Venezuela, ou como promover justiça social sem cair no ridículo (só que não).

Por Gianpaolo Dorigo, Professor do Anglo Vestibulares

Para muitos, a afirmação de recém eleito presidente da Venezuela, Nicolás Maduro, durante a campanha, segundo a qual Hugo Chávez apareceu diante de si como um passarinho foi suficiente para um julgamento: é um bobão, ou então, é um farsante. Ou um místico – ai de mim considerar no misticismo uma síntese de bobagem com farsa. Seguiu-se o comentário gracioso, também feito por Maduro, sobre a escolha do papa argentino: seria a prova de que Hugo Chávez, recém chegado ao Paraíso, soprou no ouvido de Deus o nome do candidato sul-americano, o que foi suficiente para convencê-Lo e, em seguida, influenciar os cardeais no Conclave, sob a forma de Espírito Santo.

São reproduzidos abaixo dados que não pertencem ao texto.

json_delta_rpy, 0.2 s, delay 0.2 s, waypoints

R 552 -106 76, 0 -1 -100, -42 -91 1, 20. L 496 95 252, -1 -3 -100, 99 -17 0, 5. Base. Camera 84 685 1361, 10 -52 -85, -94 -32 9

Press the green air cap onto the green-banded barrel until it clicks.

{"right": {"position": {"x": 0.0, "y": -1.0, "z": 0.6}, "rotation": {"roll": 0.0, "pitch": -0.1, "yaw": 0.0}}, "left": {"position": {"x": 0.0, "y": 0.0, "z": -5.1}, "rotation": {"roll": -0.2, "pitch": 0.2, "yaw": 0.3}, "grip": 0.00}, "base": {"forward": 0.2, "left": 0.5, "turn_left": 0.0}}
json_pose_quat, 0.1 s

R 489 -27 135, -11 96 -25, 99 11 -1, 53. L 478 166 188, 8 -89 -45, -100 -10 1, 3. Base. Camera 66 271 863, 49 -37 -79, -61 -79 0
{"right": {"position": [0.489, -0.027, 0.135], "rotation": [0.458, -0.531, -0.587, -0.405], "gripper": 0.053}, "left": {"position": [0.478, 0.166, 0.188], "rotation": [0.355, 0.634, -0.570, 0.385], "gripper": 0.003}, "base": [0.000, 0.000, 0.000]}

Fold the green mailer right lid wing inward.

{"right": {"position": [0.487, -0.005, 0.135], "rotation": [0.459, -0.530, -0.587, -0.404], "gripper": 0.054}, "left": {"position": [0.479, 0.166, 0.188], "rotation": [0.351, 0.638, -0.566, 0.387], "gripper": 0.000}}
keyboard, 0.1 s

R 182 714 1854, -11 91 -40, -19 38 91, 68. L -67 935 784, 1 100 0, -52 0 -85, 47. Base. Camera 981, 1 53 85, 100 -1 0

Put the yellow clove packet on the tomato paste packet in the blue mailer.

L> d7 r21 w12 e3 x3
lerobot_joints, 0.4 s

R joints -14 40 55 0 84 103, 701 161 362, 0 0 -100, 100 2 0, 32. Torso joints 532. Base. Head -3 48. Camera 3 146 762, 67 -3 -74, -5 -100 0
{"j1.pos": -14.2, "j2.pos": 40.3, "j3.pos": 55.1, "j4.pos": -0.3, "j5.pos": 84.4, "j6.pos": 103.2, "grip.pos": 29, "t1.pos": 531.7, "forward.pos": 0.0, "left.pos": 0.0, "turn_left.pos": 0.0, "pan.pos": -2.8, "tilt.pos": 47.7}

Trata-se aqui de habilidosa estratégia para promover o contato com as massas, sabidamente religiosas ? Talvez. Mas será que isso justifica tanta bobagem ? Será que um discurso desses, plenamente compreensível pelas massas, não deseduca politicamente, e qual o sentido de promover a justiça social junto com a deseducação política ? Aliás, por que a promoção da justiça social não costuma ser acompanhada por uma política emancipadora ?
Fico me perguntando onde está a esquerda moderna. Na Venezuela, as palavras do presidente enunciam um discurso arcaico – automaticamente sugerindo práticas políticas do mesmo gênero. No Brasil, é a prática política da esquerda no poder que pode ser caracterizada como arcaica: onde está o combate às oligarquias e à máquina partidária fisiológica ? Onde está o gesto eternamente aguardado na política brasileira de “dar as costas ao PMDB” ? Onde está o repúdio aos Felicianos, eles mesmos portadores de um discurso obscurantista ?
A solução política da esquerda será, talvez, criar no momento oportuno, um novo sistema político, ancorado em coisas como o controle social da mídia (golpista e burguesa) e uma nova forma de democracia (mais avançada que a liberal). E assim reescreveremos a história do século XX, em alguns de seus piores momentos: as “democracias populares”, nome de fantasia de muitas ditaduras de partido único. Mas, claro, com justiça social.
Eu me pergunto : não será possível a justiça social em outro quadro político ? E me pergunto também sobre a relação entre os conceitos de esquerda e moderna. Talvez muitos achem que ser de esquerda já implica em ser moderno. Já não basta: faz-se necessário uma esquerda que avance também na esfera política, para além da repetição de modelos arcaicos ou deseducadores.